The Constitution comprises a preamble, seven articles, and a number of amendments. The preamble states the the document's purpose. The first three articles deal with the legislative, executive, and judicial branches of the federal government. Article IV deals with interstate relations and the admission of new states. Article V provides for amendments. Article VI declares the Constitution to be the supreme law of the land and superior to any state constitution, while Article VII provides for the ratification of the document itself.
The first 10 amendments to the Constitution, ratified in 1791, were drafted and submitted to the states because there had been widespread criticism of the Constitution for its lack of a bill of rights. Although there are others in the category, these amendments are now universally known as the Bill of Rights. The power to interpret the Constitution was established by the Supreme Court ruling in Marbury v. Madison to be the court itself.

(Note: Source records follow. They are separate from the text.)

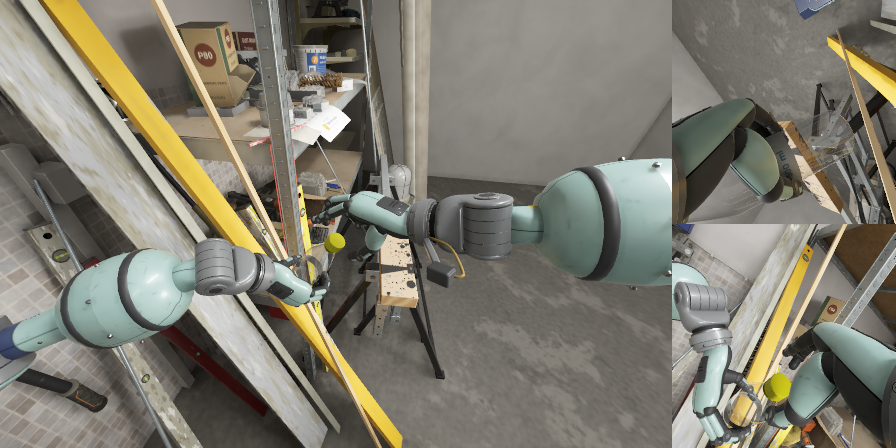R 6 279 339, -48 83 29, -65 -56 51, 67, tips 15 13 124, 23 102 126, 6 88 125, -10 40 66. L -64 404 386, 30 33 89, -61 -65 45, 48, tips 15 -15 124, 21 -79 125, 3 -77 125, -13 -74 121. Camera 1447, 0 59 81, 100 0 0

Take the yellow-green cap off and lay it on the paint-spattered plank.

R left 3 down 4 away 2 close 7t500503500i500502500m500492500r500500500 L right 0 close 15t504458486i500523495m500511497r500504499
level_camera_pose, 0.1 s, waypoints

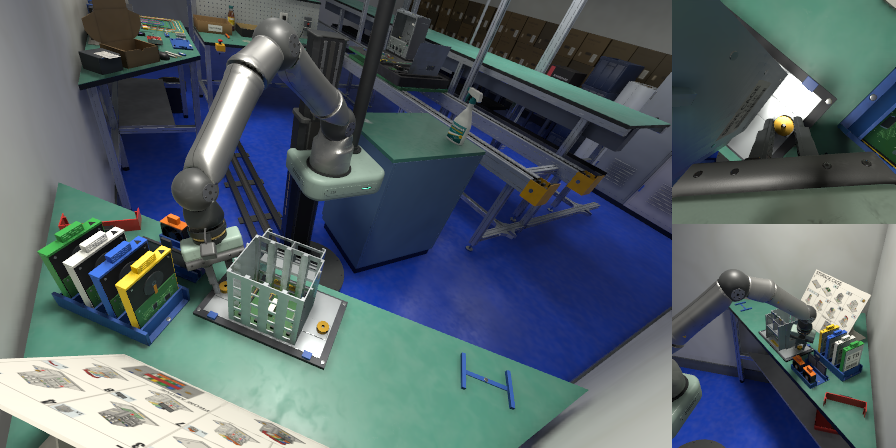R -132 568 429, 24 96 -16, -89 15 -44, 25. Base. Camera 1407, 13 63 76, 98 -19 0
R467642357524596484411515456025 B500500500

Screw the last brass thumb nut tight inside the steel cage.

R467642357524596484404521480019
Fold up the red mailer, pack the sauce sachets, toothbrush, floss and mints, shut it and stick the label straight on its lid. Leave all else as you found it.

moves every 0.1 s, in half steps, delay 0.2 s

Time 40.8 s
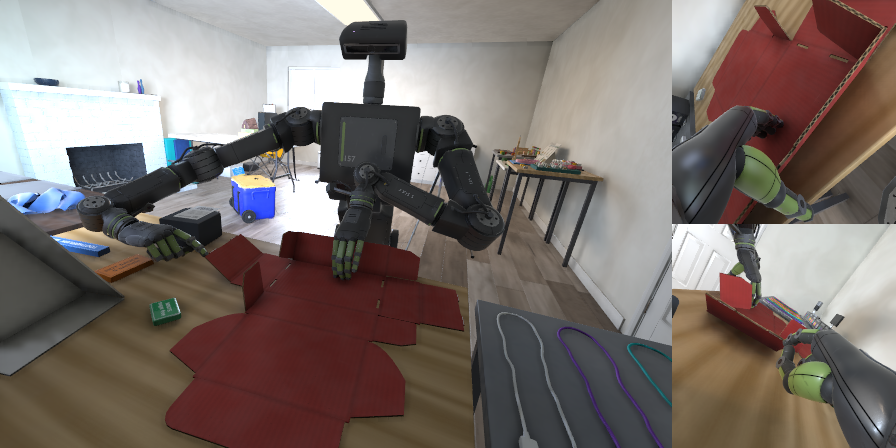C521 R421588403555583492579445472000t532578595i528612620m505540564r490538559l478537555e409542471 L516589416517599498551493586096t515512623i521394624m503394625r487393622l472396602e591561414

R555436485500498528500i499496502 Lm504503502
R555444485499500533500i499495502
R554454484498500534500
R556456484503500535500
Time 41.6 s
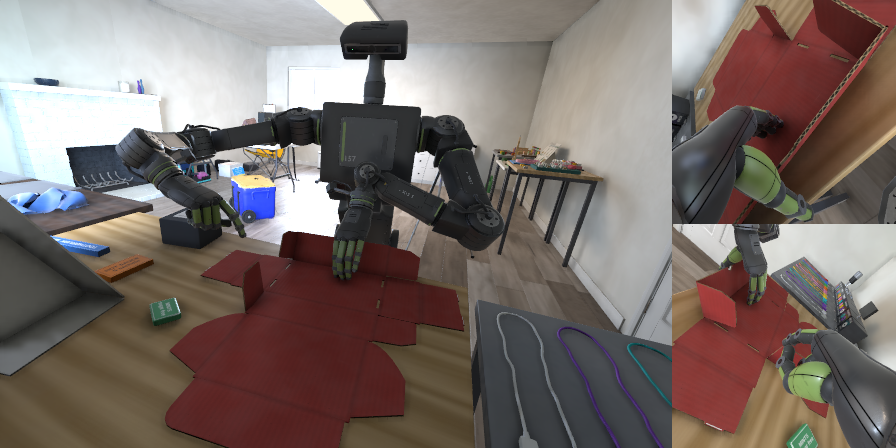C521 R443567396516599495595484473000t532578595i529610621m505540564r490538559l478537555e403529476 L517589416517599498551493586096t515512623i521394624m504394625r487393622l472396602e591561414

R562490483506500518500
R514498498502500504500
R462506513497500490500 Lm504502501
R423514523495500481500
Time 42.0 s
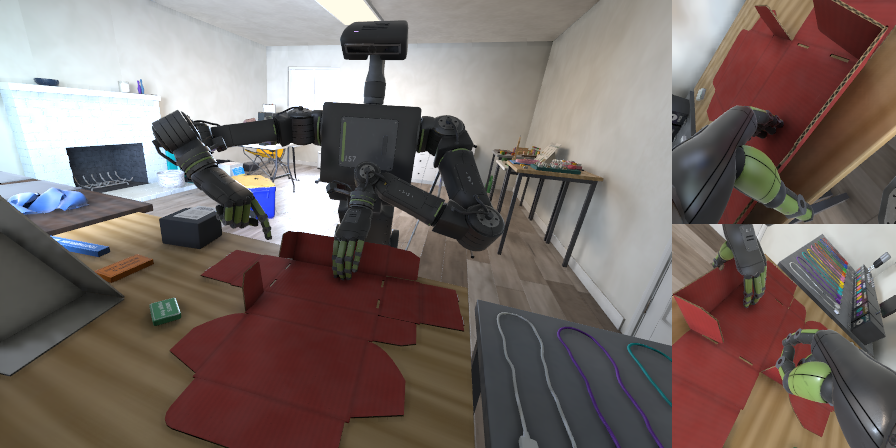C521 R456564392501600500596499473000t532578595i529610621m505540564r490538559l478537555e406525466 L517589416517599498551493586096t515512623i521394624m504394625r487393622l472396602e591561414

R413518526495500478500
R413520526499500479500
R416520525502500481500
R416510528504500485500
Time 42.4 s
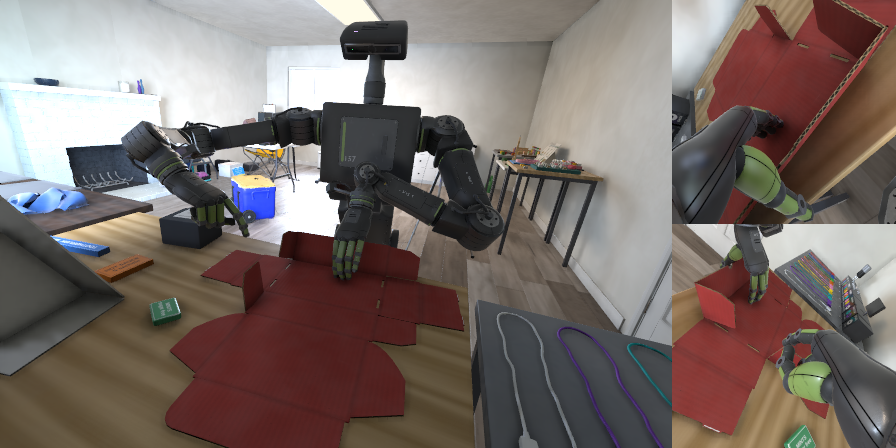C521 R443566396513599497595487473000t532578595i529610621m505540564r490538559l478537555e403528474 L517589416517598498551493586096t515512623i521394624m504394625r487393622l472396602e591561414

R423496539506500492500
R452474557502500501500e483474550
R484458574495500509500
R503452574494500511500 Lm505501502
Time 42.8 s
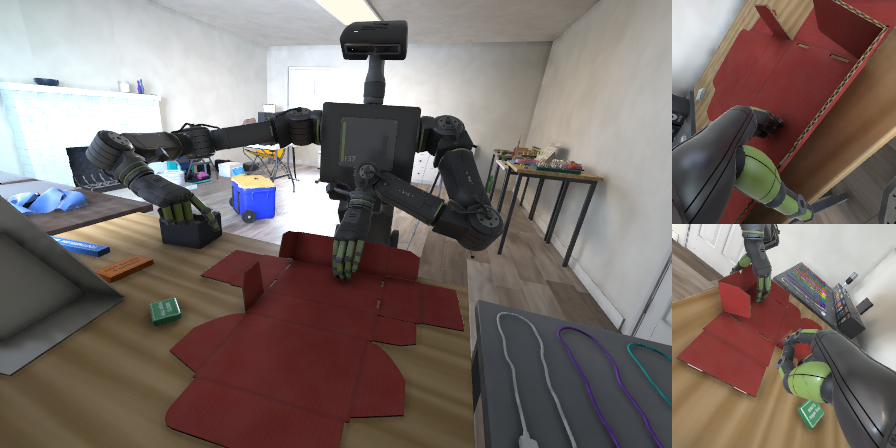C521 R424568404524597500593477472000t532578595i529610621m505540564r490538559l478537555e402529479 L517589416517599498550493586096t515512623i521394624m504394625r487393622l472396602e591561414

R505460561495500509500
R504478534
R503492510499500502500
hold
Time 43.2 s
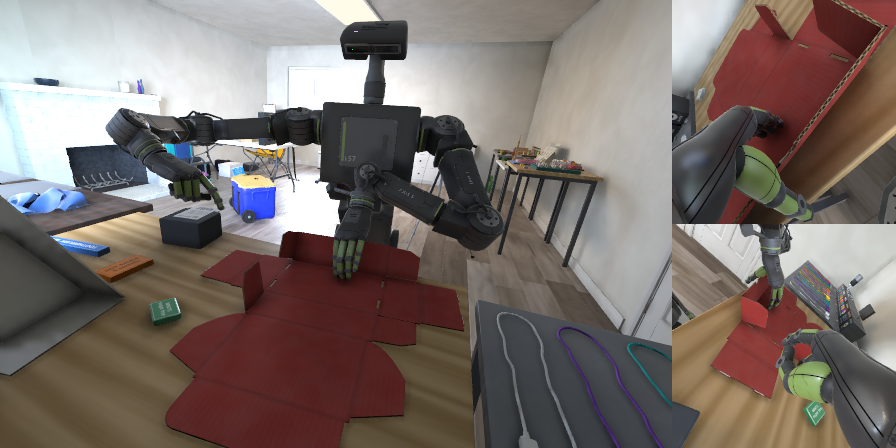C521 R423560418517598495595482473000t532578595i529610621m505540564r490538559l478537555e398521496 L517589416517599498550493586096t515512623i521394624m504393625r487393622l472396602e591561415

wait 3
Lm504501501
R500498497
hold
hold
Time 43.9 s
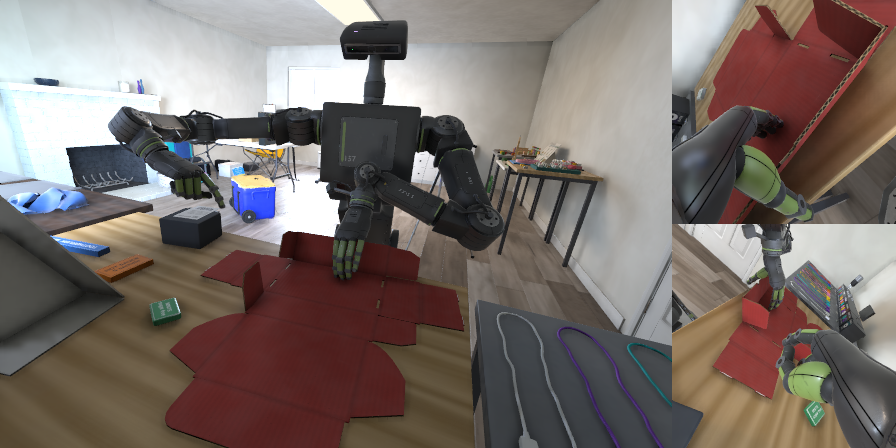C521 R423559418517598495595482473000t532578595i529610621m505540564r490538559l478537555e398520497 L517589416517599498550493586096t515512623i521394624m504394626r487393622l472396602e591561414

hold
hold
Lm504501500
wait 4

Quotes regarding United States Constitution.
By Alexander Hamilton
Constitutions should consist only of general provisions; the reason is that they must necessarily be permanent, and that they cannot calculate for the possible change of things.
Speech in 1788
By James Madison
With respect to the words "general welfare," I have always regarded them as qualified by the detail of powers connected with them. To take them in a literal and unlimited sense would be a metamorphosis of the Constitution into a character which there is a host of proofs was not contemplated by its creators.
Letter written to James Robertson, April 20, 1831
By Henry Clay
The Constitution of the United States was made not merely for the generation that then existed, but for posterity—unlimited, undefined, endless, perpetual posterity.
Speech in the US Senate, 1850
By Oliver Wendell Holmes
The interpretation of constitutional principles must not be too literal. We must remember that the machinery of government would not work if it were not allowed a little play in its joints.
Writing in the case of Bain Peanut Co. v. Pinson, 1931
By William Lloyd Garrison
The compact which exists between the North and the South is a covenant with death and an agreement with hell.
A resolution adopted by the Anti-Slavery Society on January 27, 1843
By Alexis de Tocqueville
The best laws cannot make a constitution work in spite of morals; morals can turn the worst laws to advantage.
By James K. Polk
By the theory of our Government majorities rule, but this right is not an arbitrary or unlimited one. It is a right to be exercised in subordination to the Constitution and in conformity to it. One great object of the Constitution was to restrain majorities from oppressing minorities or encroaching upon their just rights. Minorities have a right to appeal to the Constitution as a shield against such oppression.
Inaugural Address, 1845
By John Marshall
The people made the Constitution, and the people can unmake it. It is the creature of their own will, and lives only by their will.